Ettie was modestly clothed in a pair of old gray gym shorts and a faded blue ribbed tank top. Still, she felt ill at ease meeting a stranger in her nightclothes.
“Yes,” she replied.
“I’m Sameena, a student of your brother’s.”
Ettie breathed a sigh of relief. She hadn’t seen Odell since the night of their mother’s murder, and the police were becoming increasingly suspicious, particularly Detective Hamilton.
“Did he send you?” she asked and then stepping back, invited her in. “Won’t you come in and have a cup of coffee or something?”
“Yes, he did send me, and no thanks, I can’t come in,” Sameena replied. “The police have this building under surveillance. It’s just lucky happenstance that I have a friend who lives here. The doorman waved me through, but I don’t want them to find me here.”
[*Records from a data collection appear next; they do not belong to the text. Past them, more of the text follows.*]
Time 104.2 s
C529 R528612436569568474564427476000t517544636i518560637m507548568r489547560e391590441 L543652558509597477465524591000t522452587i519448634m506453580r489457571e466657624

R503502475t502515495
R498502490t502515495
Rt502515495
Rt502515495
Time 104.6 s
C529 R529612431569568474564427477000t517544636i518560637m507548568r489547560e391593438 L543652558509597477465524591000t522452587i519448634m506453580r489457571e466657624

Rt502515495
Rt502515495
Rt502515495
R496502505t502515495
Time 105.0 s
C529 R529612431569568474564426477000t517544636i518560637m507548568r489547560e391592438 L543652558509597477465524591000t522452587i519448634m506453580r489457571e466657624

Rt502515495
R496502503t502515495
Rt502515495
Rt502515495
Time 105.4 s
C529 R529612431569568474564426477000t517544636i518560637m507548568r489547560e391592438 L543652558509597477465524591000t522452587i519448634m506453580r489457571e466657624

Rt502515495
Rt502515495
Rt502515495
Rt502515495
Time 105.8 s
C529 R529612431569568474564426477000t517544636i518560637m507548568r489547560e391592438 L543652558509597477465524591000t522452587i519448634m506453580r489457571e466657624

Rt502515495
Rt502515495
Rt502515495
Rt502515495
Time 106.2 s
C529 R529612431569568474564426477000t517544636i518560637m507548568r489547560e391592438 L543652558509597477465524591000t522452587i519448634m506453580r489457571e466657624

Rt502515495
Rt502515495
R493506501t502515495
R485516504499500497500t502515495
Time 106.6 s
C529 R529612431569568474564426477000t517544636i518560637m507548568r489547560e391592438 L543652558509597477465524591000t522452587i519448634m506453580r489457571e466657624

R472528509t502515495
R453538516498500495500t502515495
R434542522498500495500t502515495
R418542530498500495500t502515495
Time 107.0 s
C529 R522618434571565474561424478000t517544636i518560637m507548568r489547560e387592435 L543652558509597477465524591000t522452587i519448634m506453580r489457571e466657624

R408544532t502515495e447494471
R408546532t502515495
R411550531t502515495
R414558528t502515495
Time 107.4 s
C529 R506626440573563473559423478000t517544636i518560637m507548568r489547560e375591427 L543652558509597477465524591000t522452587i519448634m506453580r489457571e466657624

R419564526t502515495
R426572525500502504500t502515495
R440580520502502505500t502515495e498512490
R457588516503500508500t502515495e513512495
She handed Ettie the package and turned to go.
“Wait! Is he okay? Did he tell you anything?”
Ettie looked so worried that Sameena stopped and, brushing thick black hair back from her face, sighed, “Listen, I really can’t be found here. I don’t want to have to explain to the police how or where I got that package, but Odell was fine when I saw him yesterday afternoon. He looked tired, but otherwise okay. He really told me nothing, just to give you that.” She nodded at the envelope in Ettie’s hand, smiled, and left.